Not All Sweetness and Light

A survey for Food Magazine in 2004 revealed that a single drink of Ribena or Lucozade could give your child more than a whole day’s recommended sugar intake.

500ml bottle Ribena: 70g sugar (equivalent to at least 15 teaspoons)

380ml bottle Lucozade Energy: 64g sugar

330ml bottle Coca-Cola: 25g sugar

That means a bottle of the soft stuff can give your child the same ‘sugar hit’ as one to four packets of sweets. In some cases, the sweetener may be in the form of high-fructose corn syrup (which is cheaper to produce than sugar).

‘No added sugar’ varieties just put in artificial sweeteners instead, which some good evidence shows may carry different kinds of risks.
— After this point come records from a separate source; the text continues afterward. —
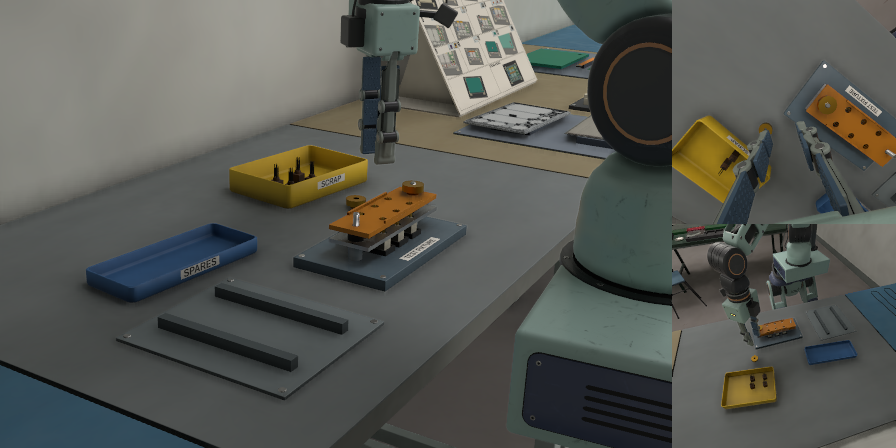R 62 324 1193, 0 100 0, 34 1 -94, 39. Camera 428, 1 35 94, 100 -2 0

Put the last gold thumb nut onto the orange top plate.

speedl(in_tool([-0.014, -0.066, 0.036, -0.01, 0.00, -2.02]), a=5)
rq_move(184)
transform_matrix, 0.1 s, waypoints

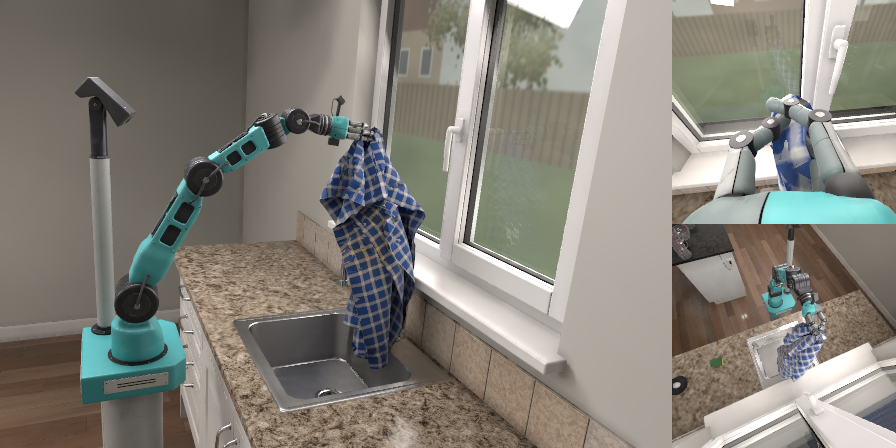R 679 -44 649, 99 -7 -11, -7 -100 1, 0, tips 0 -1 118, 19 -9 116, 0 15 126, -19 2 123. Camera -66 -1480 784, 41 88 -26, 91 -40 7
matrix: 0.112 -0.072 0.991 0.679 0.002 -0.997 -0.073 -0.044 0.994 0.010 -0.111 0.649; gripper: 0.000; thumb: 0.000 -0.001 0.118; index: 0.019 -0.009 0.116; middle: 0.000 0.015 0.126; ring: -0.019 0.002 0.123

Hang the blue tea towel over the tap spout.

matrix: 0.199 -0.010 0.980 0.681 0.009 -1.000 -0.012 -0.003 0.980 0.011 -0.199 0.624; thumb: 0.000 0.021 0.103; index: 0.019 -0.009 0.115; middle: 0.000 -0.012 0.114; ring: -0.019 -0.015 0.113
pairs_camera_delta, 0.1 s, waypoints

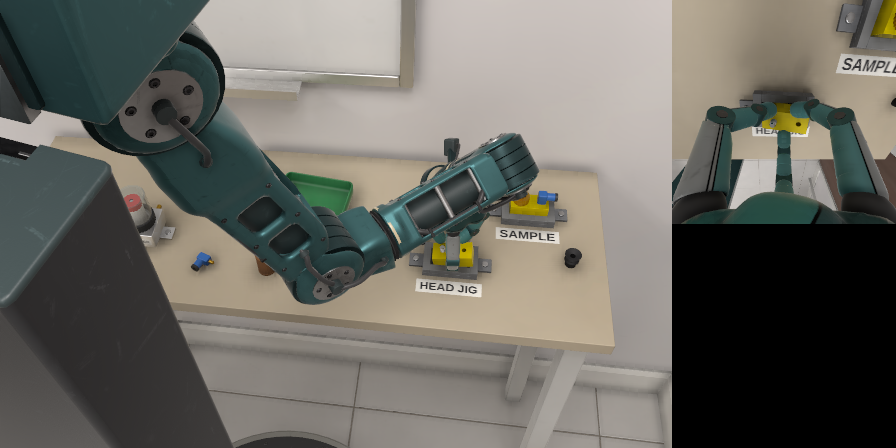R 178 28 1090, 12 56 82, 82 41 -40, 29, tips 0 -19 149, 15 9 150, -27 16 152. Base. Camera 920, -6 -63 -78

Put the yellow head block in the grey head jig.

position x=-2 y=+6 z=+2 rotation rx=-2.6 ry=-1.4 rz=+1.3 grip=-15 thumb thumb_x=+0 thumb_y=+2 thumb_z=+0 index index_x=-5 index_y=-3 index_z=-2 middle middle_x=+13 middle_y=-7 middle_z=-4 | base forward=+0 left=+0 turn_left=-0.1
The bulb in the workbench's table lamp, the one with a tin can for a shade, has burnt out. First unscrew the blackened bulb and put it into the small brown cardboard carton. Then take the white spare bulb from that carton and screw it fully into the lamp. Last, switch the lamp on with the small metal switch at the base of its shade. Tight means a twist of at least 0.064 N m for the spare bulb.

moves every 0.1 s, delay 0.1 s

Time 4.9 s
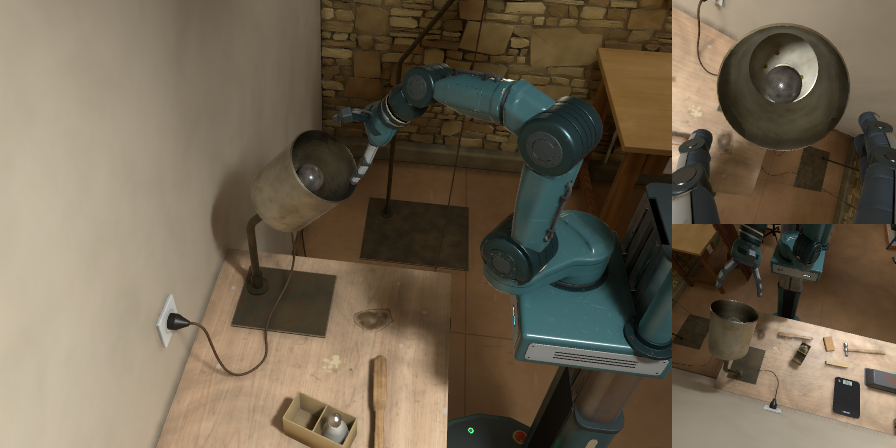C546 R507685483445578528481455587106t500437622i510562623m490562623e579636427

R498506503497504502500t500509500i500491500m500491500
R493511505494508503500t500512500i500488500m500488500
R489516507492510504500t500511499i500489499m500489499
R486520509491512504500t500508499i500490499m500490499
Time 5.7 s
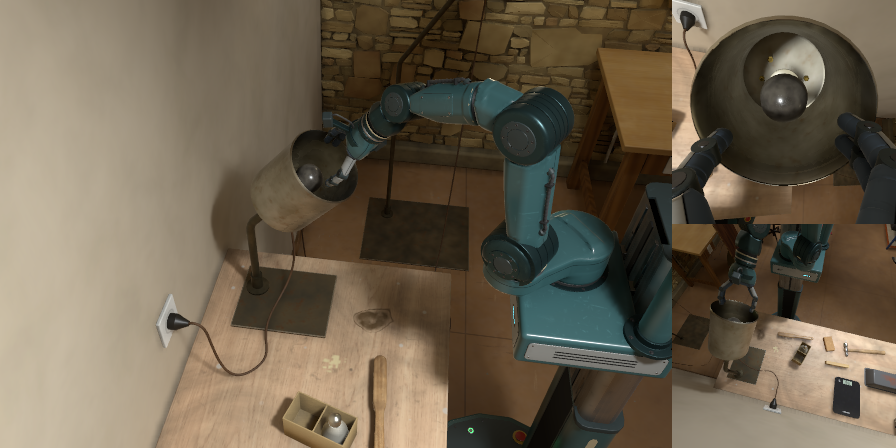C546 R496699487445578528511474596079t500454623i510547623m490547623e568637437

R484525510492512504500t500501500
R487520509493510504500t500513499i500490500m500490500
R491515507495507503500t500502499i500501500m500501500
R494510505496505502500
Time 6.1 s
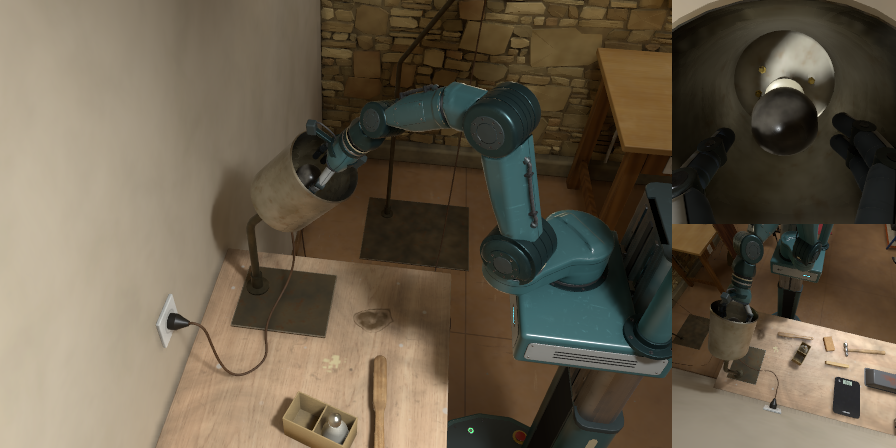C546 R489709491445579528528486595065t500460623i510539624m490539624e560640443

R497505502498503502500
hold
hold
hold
Regular consumption of fizzy, sweet drinks can lead to a decline in body levels of important minerals

In the news, we hear that 40 per cent of patients in our hospitals are suffering from malnutrition—which can add serious complications to their treatment and care, and significantly slow their recovery. 5In most cases it probably contributed to their illness too—but at least the links between nutrition and physical health are starting to be acknowledged by our health services. (They have long been recognized by top performers in physical sports!) What we need now is a similar acceptance that food and diet also affect mental health and performance. It really should be ‘barn door’ obvious. The brain is part of the body—and has nutrient and energy requirements of its own. But remarkably little systematic effort has so far been devoted to finding out what those requirements really are—and just how our mood, behaviour and learning really can be affected when these needs are not properly met.

Still, it’s encouraging to see that consumers are beginning to wise up to some of what’s been going on, and to change their shopping and eating habits as a result. For the sake of your children, I do hope you are one of them—and I hope this book will give you some of the help you’ll need.